Der Fachkräftemangel in Bayern spitzt sich weiter zu: Aktuell fehlen laut Berechnungen der Industrie- und Handelskammer rund 233 000 Arbeitskräfte. Das spüren auch die bayerischen Kommunen. Der Ausschuss für Fragen des öffentlichen Dienstes (ÖD) wollte daher diese Woche in einem Fachgespräch mit dem Personal- und Organisationsausschuss des Bayerischen Städtetags herausfinden, wie dem entgegengewirkt werden kann. Denn die Situation dürfte in Zukunft dramatisch werden.

„Wir werden in Deutschland 2030 über 1 Million unbesetzte Stellen im öffentlichen Dienst haben“, warnte die Personalreferentin des Bayerischen Städtetags, Andrea Gehler. Das seien alarmierende Zahlen. „Wir sehen die Gefahr, dass Kommunen Dienstleistungen einschränken müssen, weil Fachstellen nicht mehr besetzt werden können.“ Besonders besorgniserregend sei die Lage im Bereich Umwelt- und Klimaschutz sowie Bauen und Planen. 

Zusätzlich gibt es laut Gehler vor allem im Bereich der digitalen Verwaltung ständig neue gesetzliche Vorgaben, beispielsweise bei der Digitalisierung der Bauanträge. Dafür brauche es deutlich mehr IT-Fachkräfte in den Kommunen. „Die gibt es aber nicht, und selbst wenn, können wir sie nicht bezahlen.“ Dasselbe gelte für Menschen aus der Ingenieurbranche, obwohl die Stellen mit A16 mit der höchsten Besoldungsgruppe ausgeschrieben werden.

Gehler fordert, die Besoldung zu erhöhen, um mit der freien Wirtschaft mithalten zu können. „Auch den Pflegebereich werden wir sonst künftig nicht mehr aufrechterhalten können.“ Sie begrüßte zwar die neue Imagekampagne der Staatsregierung. Ähnliche Werbung brauche es aber auch für andere Sozialberufe wie für Fachkräfte in Kitas, Schulen oder der Flüchtlingsbetreuung. „Das große Plus im öffentlichen Dienst ist die gute Work-Life-Balance – das müssen wir besser herausstellen.“

Freie Wähler: "Wer aus finanziellen Gründen zum Staat geht, ist dämlich"
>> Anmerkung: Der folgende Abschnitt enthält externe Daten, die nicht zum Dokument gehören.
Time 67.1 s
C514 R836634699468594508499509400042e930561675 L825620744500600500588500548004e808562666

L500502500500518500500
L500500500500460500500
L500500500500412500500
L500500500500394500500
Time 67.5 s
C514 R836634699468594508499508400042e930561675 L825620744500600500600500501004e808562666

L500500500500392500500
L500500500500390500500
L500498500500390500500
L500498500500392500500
Der Personal- und Organisationsreferent der Stadt München, Andreas Mickisch, forderte von der Staatsregierung eine freiwillige Erhöhung des Leistungsbudgets für Beamtinnen und Beamte. Momentan könne dieses für sie nur um 1 Prozent, für Tarifbeschäftigte aber um bis zu 4 Prozent erhöht werden. „Das führt zu Verwerfungen bei der Wertschätzungswahrnehmung“, kritisierte er. Zur Sicherung des Betriebsfriedens brauche es daher eine kommunale Öffnungsklausel.

Ähnlich ist es laut Mickisch bei den vermögenswirksamen Leistungen. Diese seien zwar grundsätzlich eine tolle Sache – wenn sie für Beamt*innen nicht nur 6,65 im Monat betrügen. „Da ist der Mindestbetrag für Tarifbeschäftigte deutlich fortschrittlicher.“ Auch kritisierte er die sogenannte Schriftformerfordernis bei einer Prämiengewährung. Wenn diese elektronisch übermittelt werden könnte, könnte viel Arbeitszeit eingespart werden. 

ÖD-Ausschusschef Wolfgang Fackler (CSU) konnte nicht versprechen, das Problem schnell zu lösen. Er sicherte aber zu, die rechtlichen Möglichkeiten dafür zu überprüfen. Sein CSU-Kollege Max Gibis wies darauf hin, dass Beamt*innen im Gegensatz zu Tarifbeschäftigten andere Vorteile genössen.

Gerald Pittner vom CSU-Koalitionspartner Freie Wähler mahnte, für den Bürokratieabbau endlich die elektronische Personalakte einzuführen und vor allem die Bezahlung für die Beschäftigten im ÖD zu erhöhen. Es gebe zwar gute Gründe, für den Freistaat zu arbeiten. „Wer das aus finanziellen Gründen tut, ist aber dämlich.“ 

Elmar Hayn (Grüne) argumentierte ähnlich. Er forderte, die Arbeitsbedingungen beim ÖD zu verbessern und unnötige Arbeit zu vermeiden. Es gebe 700 000 Mitarbeitende im ÖD und ein Arbeitsjahr habe 100 000 Minuten. „Das heißt, jede Minute, die eingespart wird, ersetzt mehr als sieben Mitarbeiterkapazitäten.“ (David Lohmann)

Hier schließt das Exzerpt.